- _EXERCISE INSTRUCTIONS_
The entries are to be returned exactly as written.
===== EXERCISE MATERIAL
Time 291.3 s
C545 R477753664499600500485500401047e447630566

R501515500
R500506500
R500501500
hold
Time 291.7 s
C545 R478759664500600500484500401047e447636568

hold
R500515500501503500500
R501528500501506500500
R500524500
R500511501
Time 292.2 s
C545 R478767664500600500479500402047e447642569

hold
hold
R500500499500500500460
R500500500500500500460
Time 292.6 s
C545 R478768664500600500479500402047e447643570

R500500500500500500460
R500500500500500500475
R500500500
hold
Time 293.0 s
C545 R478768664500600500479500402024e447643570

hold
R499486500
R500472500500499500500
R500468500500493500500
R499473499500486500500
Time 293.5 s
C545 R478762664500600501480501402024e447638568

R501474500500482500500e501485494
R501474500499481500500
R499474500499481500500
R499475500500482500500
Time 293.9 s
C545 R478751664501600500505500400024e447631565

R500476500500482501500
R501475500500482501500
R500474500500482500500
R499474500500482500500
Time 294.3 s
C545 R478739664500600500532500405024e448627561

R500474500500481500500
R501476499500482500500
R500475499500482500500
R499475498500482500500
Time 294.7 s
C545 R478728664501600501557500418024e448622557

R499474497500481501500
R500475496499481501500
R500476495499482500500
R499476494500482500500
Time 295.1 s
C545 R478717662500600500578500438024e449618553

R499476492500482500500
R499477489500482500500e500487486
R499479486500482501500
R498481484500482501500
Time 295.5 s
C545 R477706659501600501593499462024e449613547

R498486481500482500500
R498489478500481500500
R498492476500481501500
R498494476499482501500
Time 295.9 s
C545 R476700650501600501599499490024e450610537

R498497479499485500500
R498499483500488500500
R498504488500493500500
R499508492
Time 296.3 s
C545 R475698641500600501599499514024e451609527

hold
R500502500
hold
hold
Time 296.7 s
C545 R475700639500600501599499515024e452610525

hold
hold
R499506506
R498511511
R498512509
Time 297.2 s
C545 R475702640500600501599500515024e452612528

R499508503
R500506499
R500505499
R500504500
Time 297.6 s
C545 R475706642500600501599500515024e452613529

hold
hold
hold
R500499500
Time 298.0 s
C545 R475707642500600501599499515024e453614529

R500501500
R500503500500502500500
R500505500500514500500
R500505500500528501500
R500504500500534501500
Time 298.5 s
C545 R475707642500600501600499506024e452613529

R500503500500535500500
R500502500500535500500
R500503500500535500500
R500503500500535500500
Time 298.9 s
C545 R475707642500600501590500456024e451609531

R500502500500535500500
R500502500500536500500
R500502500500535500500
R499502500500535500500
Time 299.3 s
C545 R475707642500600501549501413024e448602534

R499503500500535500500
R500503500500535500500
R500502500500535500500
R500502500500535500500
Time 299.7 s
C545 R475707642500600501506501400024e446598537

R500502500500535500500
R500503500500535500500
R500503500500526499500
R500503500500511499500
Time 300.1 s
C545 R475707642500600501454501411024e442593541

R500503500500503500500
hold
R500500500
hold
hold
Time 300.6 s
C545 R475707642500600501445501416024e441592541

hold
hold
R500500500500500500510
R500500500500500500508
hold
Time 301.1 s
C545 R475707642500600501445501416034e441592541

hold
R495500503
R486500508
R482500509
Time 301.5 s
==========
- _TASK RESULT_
Time 291.3 s
C545 R477753664499600500485500401047e447630566

R501515500
R500506500
R500501500
hold
Time 291.7 s
C545 R478759664500600500484500401047e447636568

hold
R500515500501503500500
R501528500501506500500
R500524500
R500511501
Time 292.2 s
C545 R478767664500600500479500402047e447642569

hold
hold
R500500499500500500460
R500500500500500500460
Time 292.6 s
C545 R478768664500600500479500402047e447643570

R500500500500500500460
R500500500500500500475
R500500500
hold
Time 293.0 s
C545 R478768664500600500479500402024e447643570

hold
R499486500
R500472500500499500500
R500468500500493500500
R499473499500486500500
Time 293.5 s
C545 R478762664500600501480501402024e447638568

R501474500500482500500e501485494
R501474500499481500500
R499474500499481500500
R499475500500482500500
Time 293.9 s
C545 R478751664501600500505500400024e447631565

R500476500500482501500
R501475500500482501500
R500474500500482500500
R499474500500482500500
Time 294.3 s
C545 R478739664500600500532500405024e448627561

R500474500500481500500
R501476499500482500500
R500475499500482500500
R499475498500482500500
Time 294.7 s
C545 R478728664501600501557500418024e448622557

R499474497500481501500
R500475496499481501500
R500476495499482500500
R499476494500482500500
Time 295.1 s
C545 R478717662500600500578500438024e449618553

R499476492500482500500
R499477489500482500500e500487486
R499479486500482501500
R498481484500482501500
Time 295.5 s
C545 R477706659501600501593499462024e449613547

R498486481500482500500
R498489478500481500500
R498492476500481501500
R498494476499482501500
Time 295.9 s
C545 R476700650501600501599499490024e450610537

R498497479499485500500
R498499483500488500500
R498504488500493500500
R499508492
Time 296.3 s
C545 R475698641500600501599499514024e451609527

hold
R500502500
hold
hold
Time 296.7 s
C545 R475700639500600501599499515024e452610525

hold
hold
R499506506
R498511511
R498512509
Time 297.2 s
C545 R475702640500600501599500515024e452612528

R499508503
R500506499
R500505499
R500504500
Time 297.6 s
C545 R475706642500600501599500515024e452613529

hold
hold
hold
R500499500
Time 298.0 s
C545 R475707642500600501599499515024e453614529

R500501500
R500503500500502500500
R500505500500514500500
R500505500500528501500
R500504500500534501500
Time 298.5 s
C545 R475707642500600501600499506024e452613529

R500503500500535500500
R500502500500535500500
R500503500500535500500
R500503500500535500500
Time 298.9 s
C545 R475707642500600501590500456024e451609531

R500502500500535500500
R500502500500536500500
R500502500500535500500
R499502500500535500500
Time 299.3 s
C545 R475707642500600501549501413024e448602534

R499503500500535500500
R500503500500535500500
R500502500500535500500
R500502500500535500500
Time 299.7 s
C545 R475707642500600501506501400024e446598537

R500502500500535500500
R500503500500535500500
R500503500500526499500
R500503500500511499500
Time 300.1 s
C545 R475707642500600501454501411024e442593541

R500503500500503500500
hold
R500500500
hold
hold
Time 300.6 s
C545 R475707642500600501445501416024e441592541

hold
hold
R500500500500500500510
R500500500500500500508
hold
Time 301.1 s
C545 R475707642500600501445501416034e441592541

hold
R495500503
R486500508
R482500509
Time 301.5 s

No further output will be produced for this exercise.